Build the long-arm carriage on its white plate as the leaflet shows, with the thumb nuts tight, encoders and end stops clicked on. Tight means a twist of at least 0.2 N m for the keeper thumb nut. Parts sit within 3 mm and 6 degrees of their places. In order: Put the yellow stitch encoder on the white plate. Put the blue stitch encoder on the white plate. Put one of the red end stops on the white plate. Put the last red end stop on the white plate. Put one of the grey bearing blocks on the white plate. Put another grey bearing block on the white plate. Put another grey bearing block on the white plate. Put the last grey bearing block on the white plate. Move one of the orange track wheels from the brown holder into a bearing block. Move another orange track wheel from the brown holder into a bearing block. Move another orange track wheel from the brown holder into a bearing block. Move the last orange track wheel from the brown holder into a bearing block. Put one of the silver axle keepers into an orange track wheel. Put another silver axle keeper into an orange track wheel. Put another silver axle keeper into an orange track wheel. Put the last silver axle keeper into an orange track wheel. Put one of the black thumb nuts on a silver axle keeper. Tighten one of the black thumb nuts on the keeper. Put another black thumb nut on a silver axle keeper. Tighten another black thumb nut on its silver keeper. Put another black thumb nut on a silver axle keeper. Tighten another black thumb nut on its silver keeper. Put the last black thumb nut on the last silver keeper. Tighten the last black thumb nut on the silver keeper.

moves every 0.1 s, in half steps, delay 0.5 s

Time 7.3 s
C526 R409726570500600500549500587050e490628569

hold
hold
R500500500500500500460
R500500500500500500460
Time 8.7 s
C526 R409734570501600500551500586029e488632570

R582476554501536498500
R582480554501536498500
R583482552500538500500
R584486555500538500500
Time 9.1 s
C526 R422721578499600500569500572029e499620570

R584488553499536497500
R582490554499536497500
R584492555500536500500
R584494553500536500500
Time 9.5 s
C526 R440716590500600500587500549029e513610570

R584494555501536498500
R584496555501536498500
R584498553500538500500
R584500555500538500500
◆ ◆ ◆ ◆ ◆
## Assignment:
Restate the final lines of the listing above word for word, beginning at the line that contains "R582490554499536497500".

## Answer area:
R582490554499536497500
R584492555500536500500
R584494553500536500500
Time 9.5 s
C526 R440716590500600500587500549029e513610570

R584494555501536498500
R584496555501536498500
R584498553500538500500
R584500555500538500500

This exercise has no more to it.